MA: Incredibly interesting, because of Teorema. This is something very interesting about sex without guilt with the young Terrence Stamp. And when the maid starts levitating, she becomes the elevation of the spirit. She’s incredibly interesting. I’d like to think about the theme and work with that. When I have an idea it takes 10, 15 years for them to grow in my head, until I know now is the time.
KG: There’s also one thing being creative and having good ideas, and other actually doing them.
MA: It’s timing. When? And to whom and where the public will show. You have to have all these elements together in one. Then, right time, right piece, right public. There’s so many incredible works in the past that were lost and then they’ll be rediscovered much later. Actually when the consciousness of the public is developed enough to absorb it.
KG: So it’s almost like you were born at the right time for your work to be received.

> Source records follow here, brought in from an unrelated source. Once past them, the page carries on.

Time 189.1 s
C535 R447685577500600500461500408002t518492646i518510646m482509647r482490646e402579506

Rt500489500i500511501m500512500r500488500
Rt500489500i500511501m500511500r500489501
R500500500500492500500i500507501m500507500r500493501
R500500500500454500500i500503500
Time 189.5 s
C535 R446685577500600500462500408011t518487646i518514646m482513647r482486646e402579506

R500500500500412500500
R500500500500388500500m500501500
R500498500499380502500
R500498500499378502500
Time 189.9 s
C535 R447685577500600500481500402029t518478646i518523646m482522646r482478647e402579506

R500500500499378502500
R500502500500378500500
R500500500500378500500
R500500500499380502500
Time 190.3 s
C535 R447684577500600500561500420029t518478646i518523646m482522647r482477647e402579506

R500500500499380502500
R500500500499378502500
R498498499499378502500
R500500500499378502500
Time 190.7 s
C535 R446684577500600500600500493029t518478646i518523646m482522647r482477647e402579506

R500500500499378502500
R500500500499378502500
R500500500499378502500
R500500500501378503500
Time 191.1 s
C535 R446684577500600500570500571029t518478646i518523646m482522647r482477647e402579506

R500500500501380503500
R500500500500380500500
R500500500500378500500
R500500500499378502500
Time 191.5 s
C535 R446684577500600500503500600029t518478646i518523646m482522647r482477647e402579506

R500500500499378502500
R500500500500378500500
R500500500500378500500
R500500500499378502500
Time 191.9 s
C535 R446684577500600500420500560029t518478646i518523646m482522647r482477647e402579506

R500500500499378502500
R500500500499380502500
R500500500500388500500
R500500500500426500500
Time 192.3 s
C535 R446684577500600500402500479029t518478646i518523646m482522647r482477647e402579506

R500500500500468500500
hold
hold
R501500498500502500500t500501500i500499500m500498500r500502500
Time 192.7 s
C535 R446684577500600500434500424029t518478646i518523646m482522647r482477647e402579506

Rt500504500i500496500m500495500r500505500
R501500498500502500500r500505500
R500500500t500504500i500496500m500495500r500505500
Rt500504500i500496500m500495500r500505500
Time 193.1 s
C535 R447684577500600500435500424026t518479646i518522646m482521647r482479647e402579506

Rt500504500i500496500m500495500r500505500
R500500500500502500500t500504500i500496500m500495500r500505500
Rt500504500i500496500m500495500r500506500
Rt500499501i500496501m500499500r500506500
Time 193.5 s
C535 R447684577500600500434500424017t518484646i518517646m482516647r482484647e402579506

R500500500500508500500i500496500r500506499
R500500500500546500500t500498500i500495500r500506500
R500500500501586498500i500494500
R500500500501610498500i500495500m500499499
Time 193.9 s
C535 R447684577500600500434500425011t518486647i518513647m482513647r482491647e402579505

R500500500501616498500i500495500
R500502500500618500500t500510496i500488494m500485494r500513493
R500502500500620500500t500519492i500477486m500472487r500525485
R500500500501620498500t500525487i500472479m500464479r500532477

MA: Yeah, I come from communism. It’s a very different aesthetic. It’s an aesthetic I create with the women [in the show] and a gypsy is pouring milk all over her body. Pouring the milk happens when the woman is pregnant, and if she doesn’t have enough milk for the child, they will pour milk over her. Now it is long-durational over four hours. And then the aesthetic of the bathroom is really shitty, this little mirror with neon lights and electricity cables everywhere. And then we recreated another ritual where the man is young and he dies and he can’t be buried if he is not married. So he has to marry the corpse. He has to marry the most beautiful girl in the village. And you see her standing four hours up there, it’s just incredible. All the rituals have a meaning.
KG: I don’t know how I’m going to feel afterwards.
MA: You have to be there at 10.30pm when the rain comes. When the woman shows the vagina to stop the rain. I asked all the women not to shave for three months. It’s a very raw ritual, but the performers go into a trance. During rehearsals everything became the most incredible therapy. They are free. None of these women could have any bullshit because they had the power. Unbelievable. And you can see another side of the fragility of men and the shame of the men. I didn’t realise how therapeutic this work would be. Because they go into repetition. You go into the trance. And another energy comes out.
Balkan Erotic Epic is on show at The Factory in Manchester until 19th October.